Created attachment 112329 [details] Kernel configuration provoking link error (In reply to comment #3) > i'll need the relevant bits from .config and also a confirmation with the > latest 2.6.20-pax (standalone) patch. I wanted to try with pax-linux-2.6.20.1-test5.patch applied to linux-2.6.20.tar.bz2. Unfortunately, it fails already during linking stage. Configuration is attached. arch/i386/mm/built-in.o: In function `free_initmem': : undefined reference to `__init_end' arch/i386/mm/built-in.o: In function `mem_init': : undefined reference to `__init_end' arch/i386/mm/built-in.o: In function `mem_init': : undefined reference to `__init_end' fs/built-in.o: In function `load_elf_binary': binfmt_elf.c:(.text+0x25f64): undefined reference to `pax_set_initial_flags' Before I try looking into the code, do you already have a newer patchset available?

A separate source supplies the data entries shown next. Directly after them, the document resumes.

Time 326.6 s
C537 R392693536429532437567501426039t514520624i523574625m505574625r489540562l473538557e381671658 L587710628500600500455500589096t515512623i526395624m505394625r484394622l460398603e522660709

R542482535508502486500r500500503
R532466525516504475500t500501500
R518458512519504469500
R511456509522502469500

(In reply to comment #4) > arch/i386/mm/built-in.o: In function `free_initmem': > : undefined reference to `__init_end' > arch/i386/mm/built-in.o: In function `mem_init': > : undefined reference to `__init_end' > arch/i386/mm/built-in.o: In function `mem_init': > : undefined reference to `__init_end' fixed in test6 hopefully, give it a try. > fs/built-in.o: In function `load_elf_binary': > binfmt_elf.c:(.text+0x25f64): undefined reference to `pax_set_initial_flags' that's because you set CONFIG_PAX_HAVE_ACL_FLAGS=y whereas PaX itself doesn't actually provide such a hook. i guess it's a leftover from a previous grsec config, set it to 'none' under plain PaX.
(In reply to comment #5) > fixed in test6 hopefully, give it a try. Yes, linked fine now. Unfortunately, it now panics reallly early in the boot process, after less than 0.002 secs according to printk's output. netconsole isn't enabled at that time and, although unchecked, I suppose serial console wouldn't help, too. So here's a partly backtrace, typed by hand: [cut off because only 80x24 display] deactivate_task __sched_text_start do_fork wait_for_completion default_wake_function default_wake_function keventd_create_kthread kthread_create migration_thread keventd_create_kthread migration_call migration_thread ret_from_fork migration_init do_pre_smp_initcalls init kernel_thread_helper EIP: dequeue_task Kernel panic: Attempted to kill the idle task! Is this of any help for you? Anything more I could provide? Configuration is the same except for CONFIG_PAX_HAVE_ACL_FLAGS. > whereas PaX itself doesn't actually provide such a hook. i guess it's a > leftover from a previous grsec config, set it to 'none' under plain PaX. Yes, it was a PaX+Grsecurity config before. Normally I'm using Gentoo's hardened-sources which include both.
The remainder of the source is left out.